Continuing the banking example, a chatbot within the CRM would provide the loan officer with the number of applications currently in underwriting, along with the list of priority tasks for that day. Rather than launching the CRM software, the service representative could tell the chatbot to attach the conversation to the customer record, which saves time. As machine learning continues, bots will enable the user to take action directly by presenting pertinent workflow scripts. For example, when a quarterly update on a key customer relationship is required by the executive team, a bot can present the user with a link to launch a workflow enabling a quick, efficient update script. Such an engaging experience surpasses the current “login-search-retrieve-act” paradigm of today’s enterprise solutions.

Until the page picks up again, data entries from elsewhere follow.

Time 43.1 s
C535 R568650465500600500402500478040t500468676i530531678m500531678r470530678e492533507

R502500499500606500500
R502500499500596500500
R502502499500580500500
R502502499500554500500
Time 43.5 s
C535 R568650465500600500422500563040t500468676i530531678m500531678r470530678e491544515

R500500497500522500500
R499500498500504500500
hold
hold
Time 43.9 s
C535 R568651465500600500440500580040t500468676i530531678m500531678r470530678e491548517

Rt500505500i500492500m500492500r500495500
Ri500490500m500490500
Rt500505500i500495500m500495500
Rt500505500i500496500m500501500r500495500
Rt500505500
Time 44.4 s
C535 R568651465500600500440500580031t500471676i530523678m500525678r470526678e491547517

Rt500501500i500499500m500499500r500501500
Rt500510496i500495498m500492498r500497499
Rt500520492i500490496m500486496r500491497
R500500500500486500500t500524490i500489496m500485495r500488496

Customers want organizations to react to their needs more quickly; to be able to maintain those speeds as the organization grows; to have someone engage with them when they need to connect with the organization; and to have experiences that are tailored to their needs. CRM users expect the same from their systems. While computing tools such as the AI chatbot can automate some job responsibilities, the technology won’t be a replacement for most employees, as it isn’t equipped to handle complex tasks. People and smart machines work better together. Chatbots have the potential to allow an organization to increase revenue, streamline internal processes, and improve data exchange across departments.
Imad Al-Abed is director of Onyx at Aptean and has more than 15 years of experience in the CRM space. Al-Abed started his career as CRM technical consultant and spent more than 10 years implementing and integrating CRM solutions for numerous clients across a variety of industries. During the past five years, Al-Abed has shifted his focus to CRM product management and is responsible for evolving CRM to ensure that client’s needs are met. Al-Abed holds a bachelor’s degree in electrical engineering from Boston University and has a master’s degree (MSc) in management information systems from Concordia University (Montreal, Canada).